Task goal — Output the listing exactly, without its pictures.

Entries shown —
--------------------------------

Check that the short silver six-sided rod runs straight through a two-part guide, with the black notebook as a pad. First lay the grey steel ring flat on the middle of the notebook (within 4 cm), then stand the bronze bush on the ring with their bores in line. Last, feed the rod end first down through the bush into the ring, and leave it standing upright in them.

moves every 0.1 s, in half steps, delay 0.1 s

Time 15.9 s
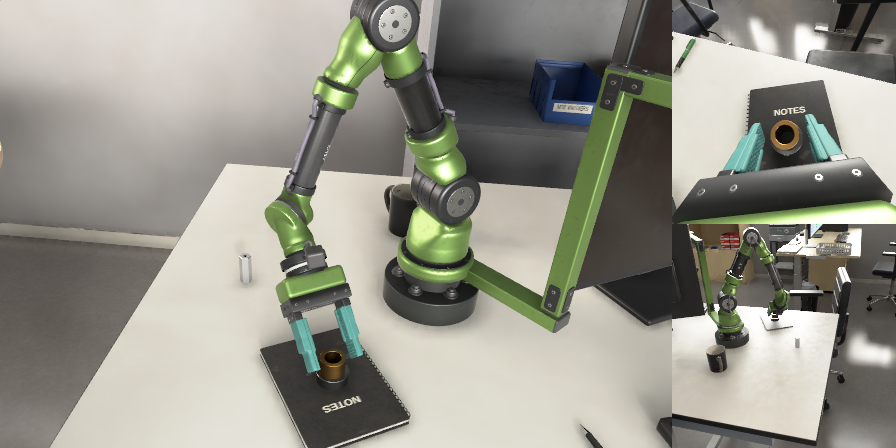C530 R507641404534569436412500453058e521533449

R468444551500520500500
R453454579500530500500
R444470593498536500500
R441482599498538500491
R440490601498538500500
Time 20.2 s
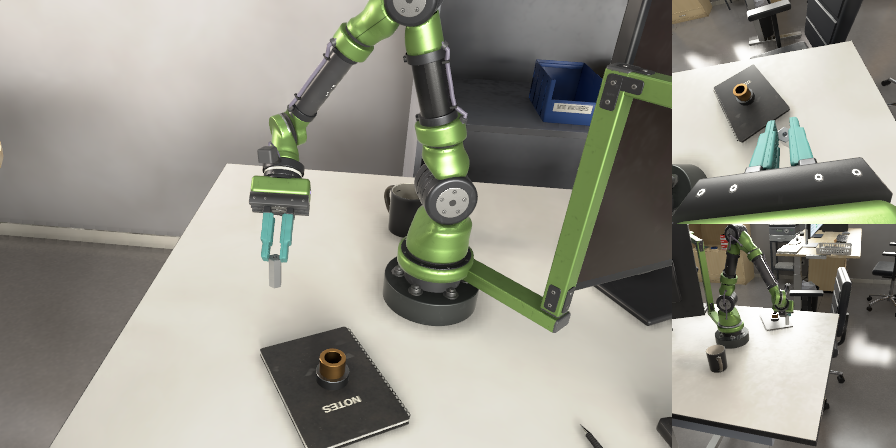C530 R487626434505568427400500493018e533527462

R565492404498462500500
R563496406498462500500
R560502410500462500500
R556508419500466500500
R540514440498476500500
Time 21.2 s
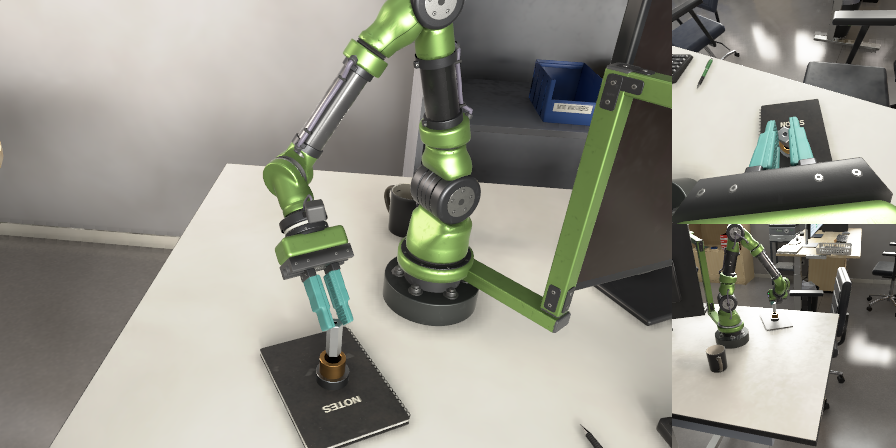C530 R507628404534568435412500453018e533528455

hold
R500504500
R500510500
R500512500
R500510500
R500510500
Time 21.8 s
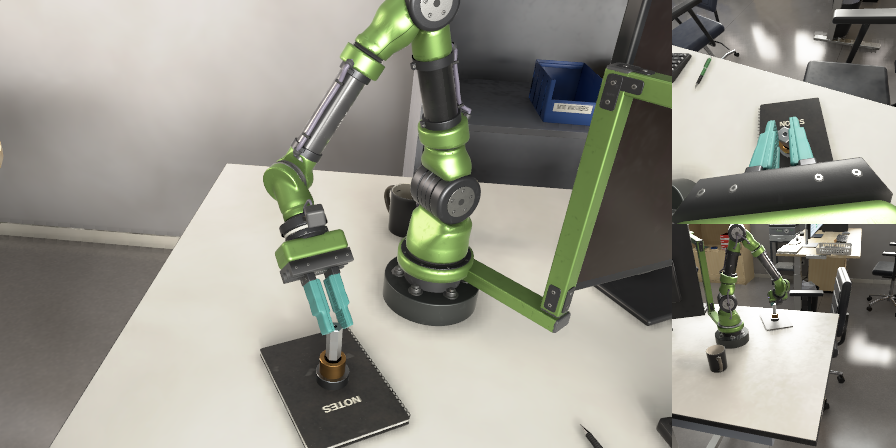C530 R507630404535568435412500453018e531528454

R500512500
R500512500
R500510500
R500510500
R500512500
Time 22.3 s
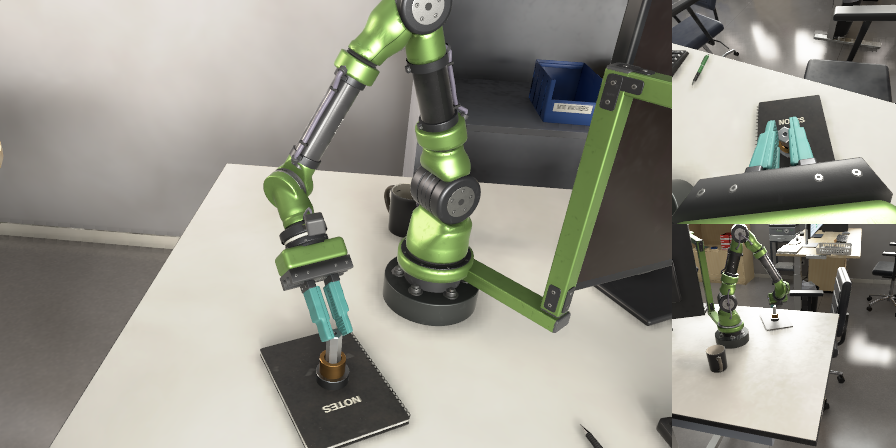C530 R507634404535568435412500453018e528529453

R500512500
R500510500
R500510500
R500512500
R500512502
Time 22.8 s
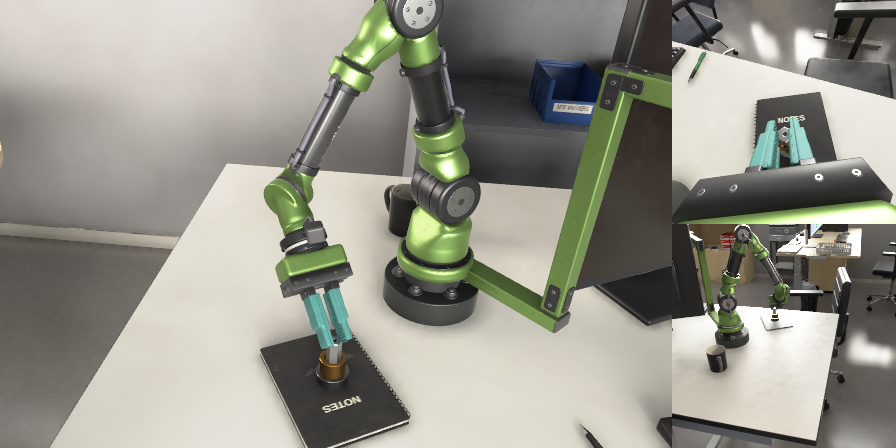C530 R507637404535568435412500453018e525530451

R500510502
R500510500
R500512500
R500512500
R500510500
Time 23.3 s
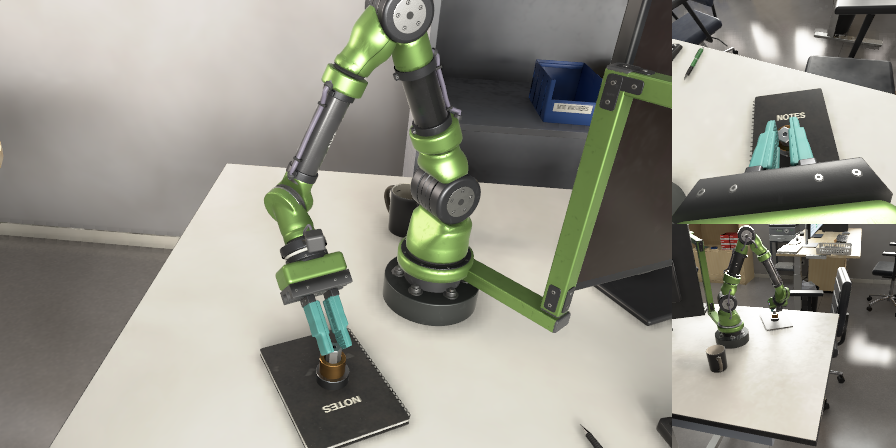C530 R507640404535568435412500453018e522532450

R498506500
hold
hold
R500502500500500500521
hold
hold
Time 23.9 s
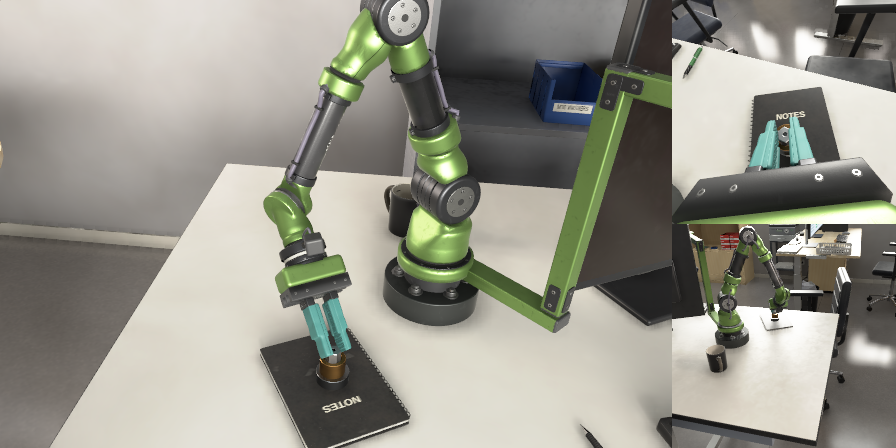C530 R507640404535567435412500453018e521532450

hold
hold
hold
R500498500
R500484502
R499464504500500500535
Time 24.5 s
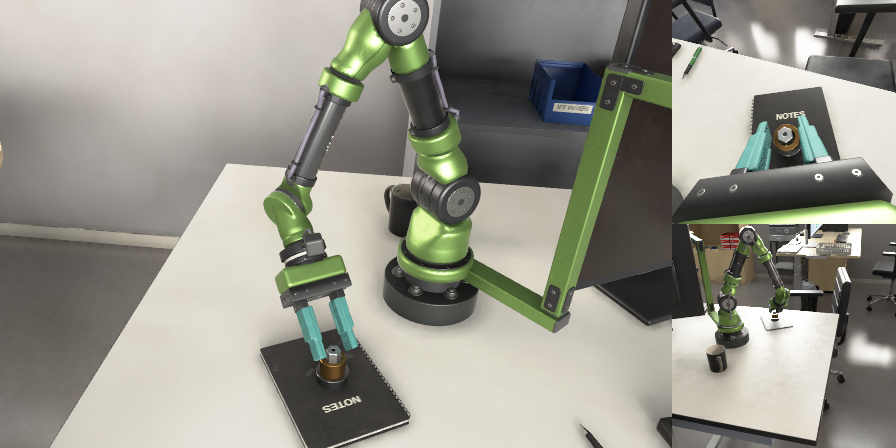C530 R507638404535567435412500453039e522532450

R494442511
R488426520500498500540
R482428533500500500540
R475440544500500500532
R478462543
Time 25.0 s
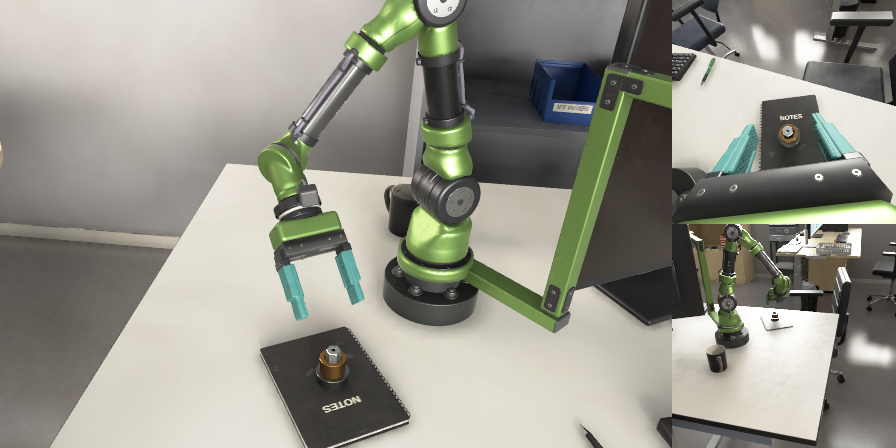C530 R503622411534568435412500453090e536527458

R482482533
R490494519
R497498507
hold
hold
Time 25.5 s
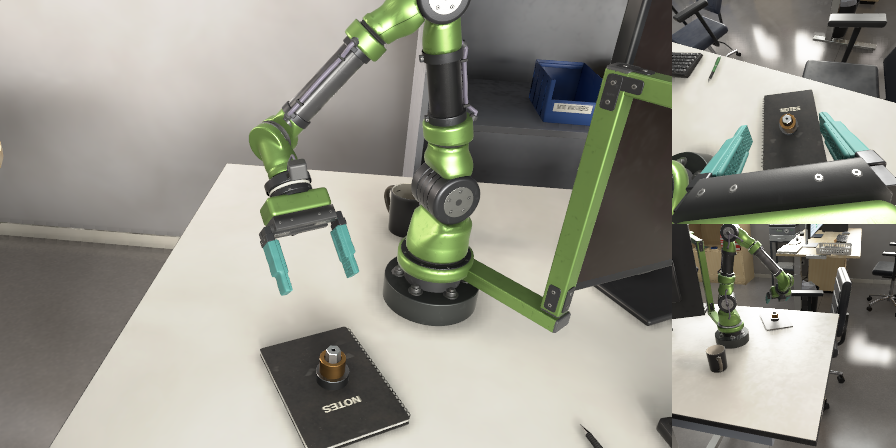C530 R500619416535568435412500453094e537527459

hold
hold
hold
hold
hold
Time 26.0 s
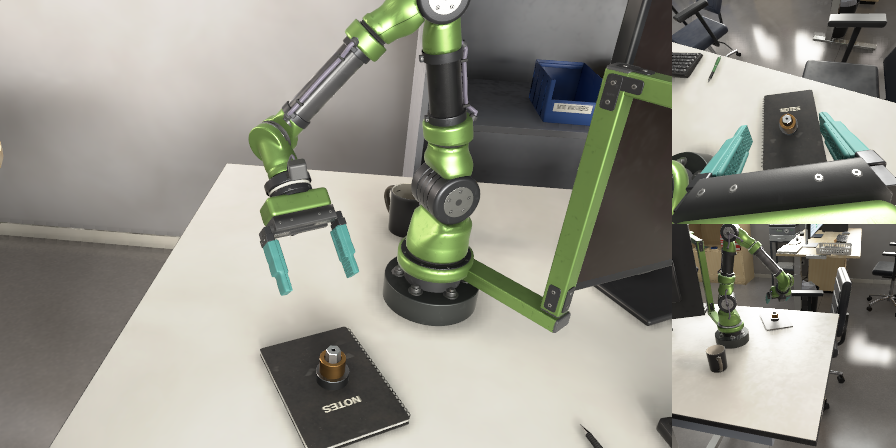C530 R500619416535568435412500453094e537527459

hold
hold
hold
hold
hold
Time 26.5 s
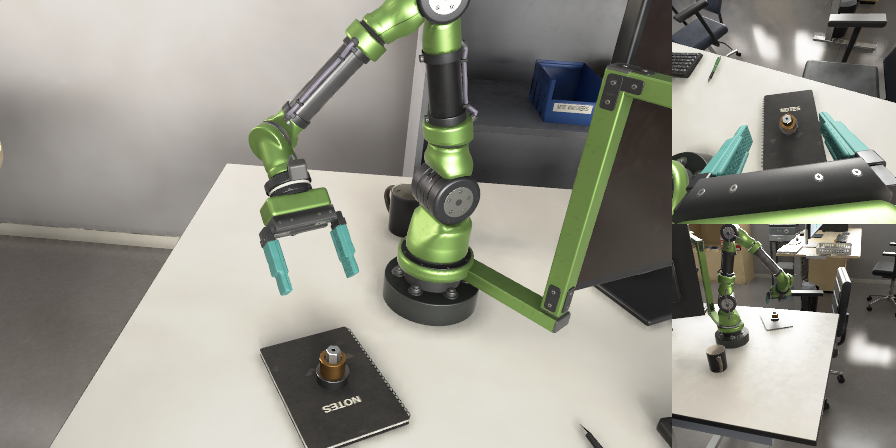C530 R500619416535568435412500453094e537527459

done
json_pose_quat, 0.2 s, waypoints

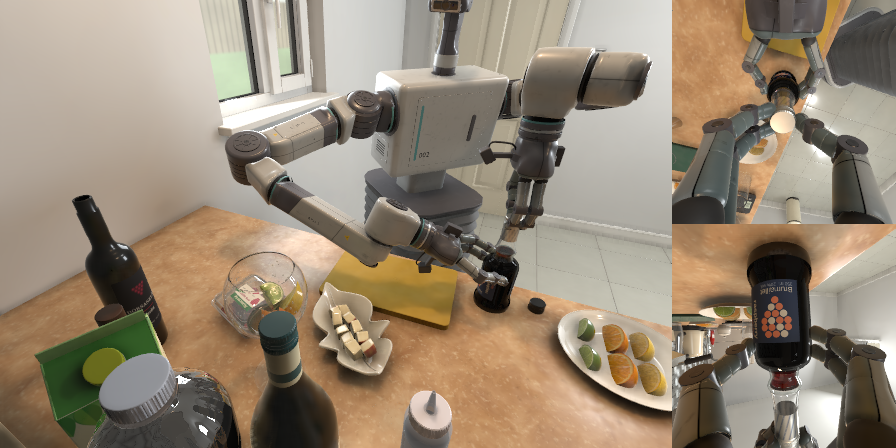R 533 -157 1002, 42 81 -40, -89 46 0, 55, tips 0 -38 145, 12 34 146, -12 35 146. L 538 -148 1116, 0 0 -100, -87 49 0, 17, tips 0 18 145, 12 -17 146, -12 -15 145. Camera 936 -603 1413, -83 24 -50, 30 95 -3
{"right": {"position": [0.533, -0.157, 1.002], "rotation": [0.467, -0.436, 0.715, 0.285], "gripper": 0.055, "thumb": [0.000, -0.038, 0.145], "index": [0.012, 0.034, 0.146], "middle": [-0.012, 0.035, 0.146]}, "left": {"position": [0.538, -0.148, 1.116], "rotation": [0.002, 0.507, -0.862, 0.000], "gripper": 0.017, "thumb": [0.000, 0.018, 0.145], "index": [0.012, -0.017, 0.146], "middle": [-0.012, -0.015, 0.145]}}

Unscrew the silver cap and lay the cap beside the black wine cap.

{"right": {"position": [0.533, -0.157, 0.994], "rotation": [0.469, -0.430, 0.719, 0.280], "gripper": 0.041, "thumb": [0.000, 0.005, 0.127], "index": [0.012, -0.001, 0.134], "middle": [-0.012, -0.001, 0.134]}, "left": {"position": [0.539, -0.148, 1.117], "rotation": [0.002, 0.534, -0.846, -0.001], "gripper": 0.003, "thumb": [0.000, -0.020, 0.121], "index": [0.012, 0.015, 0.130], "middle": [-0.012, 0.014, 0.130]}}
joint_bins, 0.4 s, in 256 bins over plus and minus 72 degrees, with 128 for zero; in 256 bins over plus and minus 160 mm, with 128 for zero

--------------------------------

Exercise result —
Check that the short silver six-sided rod runs straight through a two-part guide, with the black notebook as a pad. First lay the grey steel ring flat on the middle of the notebook (within 4 cm), then stand the bronze bush on the ring with their bores in line. Last, feed the rod end first down through the bush into the ring, and leave it standing upright in them.

moves every 0.1 s, in half steps, delay 0.1 s

Time 15.9 s
C530 R507641404534569436412500453058e521533449

R468444551500520500500
R453454579500530500500
R444470593498536500500
R441482599498538500491
R440490601498538500500
Time 20.2 s
C530 R487626434505568427400500493018e533527462

R565492404498462500500
R563496406498462500500
R560502410500462500500
R556508419500466500500
R540514440498476500500
Time 21.2 s
C530 R507628404534568435412500453018e533528455

hold
R500504500
R500510500
R500512500
R500510500
R500510500
Time 21.8 s
C530 R507630404535568435412500453018e531528454

R500512500
R500512500
R500510500
R500510500
R500512500
Time 22.3 s
C530 R507634404535568435412500453018e528529453

R500512500
R500510500
R500510500
R500512500
R500512502
Time 22.8 s
C530 R507637404535568435412500453018e525530451

R500510502
R500510500
R500512500
R500512500
R500510500
Time 23.3 s
C530 R507640404535568435412500453018e522532450

R498506500
hold
hold
R500502500500500500521
hold
hold
Time 23.9 s
C530 R507640404535567435412500453018e521532450

hold
hold
hold
R500498500
R500484502
R499464504500500500535
Time 24.5 s
C530 R507638404535567435412500453039e522532450

R494442511
R488426520500498500540
R482428533500500500540
R475440544500500500532
R478462543
Time 25.0 s
C530 R503622411534568435412500453090e536527458

R482482533
R490494519
R497498507
hold
hold
Time 25.5 s
C530 R500619416535568435412500453094e537527459

hold
hold
hold
hold
hold
Time 26.0 s
C530 R500619416535568435412500453094e537527459

hold
hold
hold
hold
hold
Time 26.5 s
C530 R500619416535568435412500453094e537527459

done
json_pose_quat, 0.2 s, waypoints

R 533 -157 1002, 42 81 -40, -89 46 0, 55, tips 0 -38 145, 12 34 146, -12 35 146. L 538 -148 1116, 0 0 -100, -87 49 0, 17, tips 0 18 145, 12 -17 146, -12 -15 145. Camera 936 -603 1413, -83 24 -50, 30 95 -3
{"right": {"position": [0.533, -0.157, 1.002], "rotation": [0.467, -0.436, 0.715, 0.285], "gripper": 0.055, "thumb": [0.000, -0.038, 0.145], "index": [0.012, 0.034, 0.146], "middle": [-0.012, 0.035, 0.146]}, "left": {"position": [0.538, -0.148, 1.116], "rotation": [0.002, 0.507, -0.862, 0.000], "gripper": 0.017, "thumb": [0.000, 0.018, 0.145], "index": [0.012, -0.017, 0.146], "middle": [-0.012, -0.015, 0.145]}}

Unscrew the silver cap and lay the cap beside the black wine cap.

{"right": {"position": [0.533, -0.157, 0.994], "rotation": [0.469, -0.430, 0.719, 0.280], "gripper": 0.041, "thumb": [0.000, 0.005, 0.127], "index": [0.012, -0.001, 0.134], "middle": [-0.012, -0.001, 0.134]}, "left": {"position": [0.539, -0.148, 1.117], "rotation": [0.002, 0.534, -0.846, -0.001], "gripper": 0.003, "thumb": [0.000, -0.020, 0.121], "index": [0.012, 0.015, 0.130], "middle": [-0.012, 0.014, 0.130]}}
joint_bins, 0.4 s, in 256 bins over plus and minus 72 degrees, with 128 for zero; in 256 bins over plus and minus 160 mm, with 128 for zero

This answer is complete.